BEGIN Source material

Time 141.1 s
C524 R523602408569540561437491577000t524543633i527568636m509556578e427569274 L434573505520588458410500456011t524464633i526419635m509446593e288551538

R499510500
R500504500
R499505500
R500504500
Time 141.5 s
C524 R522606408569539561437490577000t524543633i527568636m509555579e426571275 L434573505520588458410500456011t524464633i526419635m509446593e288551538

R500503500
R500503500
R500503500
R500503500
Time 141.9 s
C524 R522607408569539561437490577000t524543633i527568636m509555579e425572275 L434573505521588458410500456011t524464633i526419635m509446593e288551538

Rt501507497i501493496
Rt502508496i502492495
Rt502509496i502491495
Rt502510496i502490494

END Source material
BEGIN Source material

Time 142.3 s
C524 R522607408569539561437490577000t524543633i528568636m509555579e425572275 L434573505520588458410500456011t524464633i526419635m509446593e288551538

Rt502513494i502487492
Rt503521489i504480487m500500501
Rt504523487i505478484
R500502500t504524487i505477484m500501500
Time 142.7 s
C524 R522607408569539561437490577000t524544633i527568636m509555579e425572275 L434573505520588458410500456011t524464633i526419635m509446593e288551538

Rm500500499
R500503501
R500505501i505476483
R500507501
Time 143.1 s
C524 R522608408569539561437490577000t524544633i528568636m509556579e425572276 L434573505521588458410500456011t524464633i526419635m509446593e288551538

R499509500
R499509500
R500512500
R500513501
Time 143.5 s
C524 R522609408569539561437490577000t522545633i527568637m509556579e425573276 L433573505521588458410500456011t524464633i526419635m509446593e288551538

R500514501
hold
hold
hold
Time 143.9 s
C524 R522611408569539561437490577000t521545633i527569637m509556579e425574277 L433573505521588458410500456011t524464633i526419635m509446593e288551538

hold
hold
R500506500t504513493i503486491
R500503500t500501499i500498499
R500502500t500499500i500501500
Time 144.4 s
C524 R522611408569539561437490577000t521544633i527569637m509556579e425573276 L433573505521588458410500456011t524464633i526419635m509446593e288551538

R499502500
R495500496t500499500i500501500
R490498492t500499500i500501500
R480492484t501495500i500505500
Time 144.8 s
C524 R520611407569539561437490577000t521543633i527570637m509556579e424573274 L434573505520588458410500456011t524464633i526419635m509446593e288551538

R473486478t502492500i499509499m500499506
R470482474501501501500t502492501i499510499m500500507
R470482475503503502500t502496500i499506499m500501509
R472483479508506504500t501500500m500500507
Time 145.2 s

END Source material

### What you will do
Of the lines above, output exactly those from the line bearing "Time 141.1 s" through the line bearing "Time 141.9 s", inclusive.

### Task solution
Time 141.1 s
C524 R523602408569540561437491577000t524543633i527568636m509556578e427569274 L434573505520588458410500456011t524464633i526419635m509446593e288551538

R499510500
R500504500
R499505500
R500504500
Time 141.5 s
C524 R522606408569539561437490577000t524543633i527568636m509555579e426571275 L434573505520588458410500456011t524464633i526419635m509446593e288551538

R500503500
R500503500
R500503500
R500503500
Time 141.9 s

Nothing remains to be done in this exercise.